И еще, Юрочка, новость: меня избрали групкомсоргом бригады. Ночью проснусь и думаю: а что же должен делать групкомсорг?! А потом девочки сами подсказали. Надо, говорят, прежде всего навести порядок в своем бараке, чтобы никакие парни к нам не ходили. И вот тут-то и началось! Мы — свое, а те — свое. Девочки говорят мне, иди к парторгу ЦК, к тому самому в кожанке, о котором я тебе писала, что он встречал нас на вокзале. И я пошла. Страху столько натерпелась! А он оказался очень душевным человеком. Выслушал меня, потом долго расспрашивал о работе, о людях нашей бригады, о настроении. А глаза у него — ну, точно, как у папы моего — такие хорошие и понимающие все без слов. Мне даже захотелось заплакать. Но я крепилась. А он потом, когда уже поговорили, достал из кармана конфетку в бумажке с шоколадйой начинкой и подает мне, на, говорит, дочка. И вот уж тут, Юра, у меня слезы сами закапали. Я не хочу плакать, а они капают и капают. Сижу, как дура, и плачу, глядя на эту конфетку — целый год я не видела таких конфет. А он молчит сидит, а глаза у него добрые-добрые
И дальше:
«…Юронька, мне кажется, что мы с тобой так давно не виделись, что будто прошла целая вечность, что и школа и ты — все это было лишь во сне и то давным-давно. Я все чаще и чаще ловлю себя на мысли, что думаю о тебе как- то уж очень отвлеченно, как о человеке не существующем, которого я придумала сама. И мне порой становится страшно за тебя — почему же я так думаю о тебе? Но потом приходит от тебя письмо, и я вижу твой почерк, читаю слова, написанные тобой, и начинаю опять верить, что все это было, все это на самом деле.
Юрочка, ты, пожалуйста, береги себя там на фронте. Ведь если тебя убьют, я в тот же день повешусь, я не переживу. Жить мне тогда незачем. Ты это так и знай…»
Юра развернул письмо, побежал глазами по строкам.
«…после этого парни не стали заглядывать к нам в барак, но зато теперь девчата стали уходить куда-то. Ну и шут с ними. Мы вовсе не обязаны оберегать каждую из них. Как хотят, так пусть и живут… Вчера Зинка пришла в барак под утро вся избитая, в слезах. Второй день она уже не встает с постели. Вызывали для нее врача…»
Юра достал последнее письмо, которое ему передали уже раненному, перелистнул страничку.
«…Зинка ходит хмурая, ни с кем не разговаривает. А сейчас вот только что подошла ко мне, спросила: «Своему пишешь? Больно часто, говорит, ты ему пишешь. Навязчивых парни не любят». А я ей отвечаю: «Юра любит часто получать от меня письма и сам часто пишет». А она говорит: «Дурачки вы оба. О чем можно через день писать друг другу?» Долго смотрела, как я пишу тебе письмо, потом сказала «чудно!» и отошла. Ты понимаешь, Юрочка, в ней пробуждается совесть. Не веришь?..»
8
В госпитале Юра пробыл два месяца. Але написал, что его перевели в другую часть, поэтому номер полевой почты сменился. Перед выпиской сообщил, что скоро опять перейдет в новую часть и что адрес вышлет.

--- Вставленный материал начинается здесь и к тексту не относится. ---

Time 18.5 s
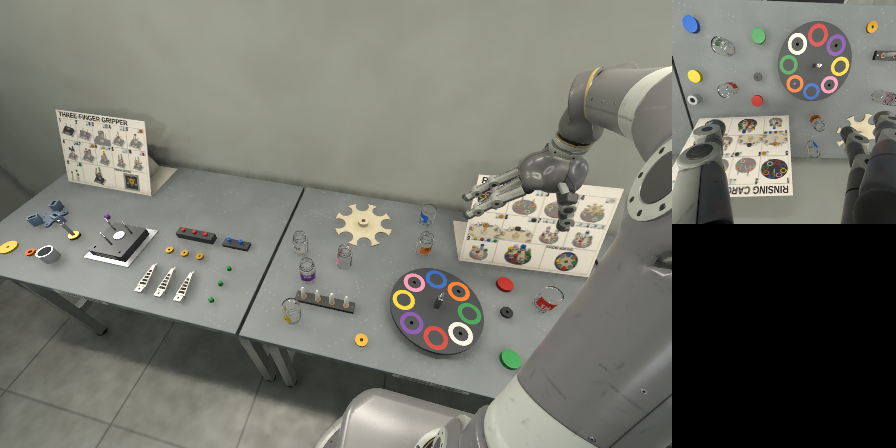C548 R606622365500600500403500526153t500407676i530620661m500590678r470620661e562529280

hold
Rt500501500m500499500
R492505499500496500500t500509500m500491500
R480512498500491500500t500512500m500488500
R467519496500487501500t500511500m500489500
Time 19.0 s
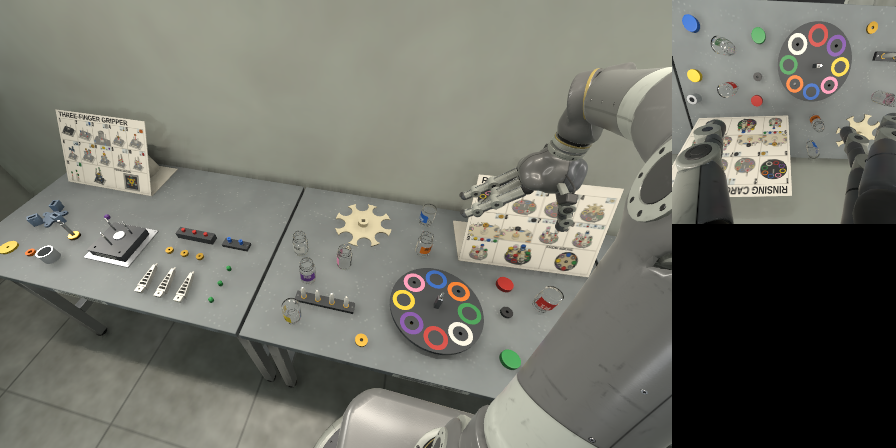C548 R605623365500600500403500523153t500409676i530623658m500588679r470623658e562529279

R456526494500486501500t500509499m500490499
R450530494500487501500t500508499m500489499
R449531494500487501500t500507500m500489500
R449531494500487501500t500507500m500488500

И вот он в новой дивизии. Командир полка, тылы которого размещались в деревне Песковатке в двух десятках километров западнее Самофаловки, под которой Юра был ранен, встретил пополнение комсостава обрадованно. Никаких положенных уставом рапортов слушать не стал. Пригласил сесть, налил чаю и стал расспрашивать, кто из четырех лейтенантов где воевал, где был в госпитале. Майор был уже в годах, не по-военному добродушен и разговорчив. У него была интеллигентная, правильная, литературная речь и даже, как показалось Юрию, с учительским четким выговором. Позже он узнал, что майор Мерзляков до войны был доцентом в университете.
— Значит, разведчиков среди вас нет? — переспрашивал он. — А нам нужны сейчас два командира во взвод полковой разведки. — Он прихлебывал чай, посматривал из-под густых рыжеватых бровей на лейтенантов и, казалось, прикидывал, кто из них четверых на что способен. — Вот вы, лейтенант Колыгин, не хотели бы переквалифицироваться в разведчика?
Юра рывком подобрал под столом ноги, но майор закивал головой:
— Сидите, сидите… Там, правда, очень опасно, но и весьма интересно.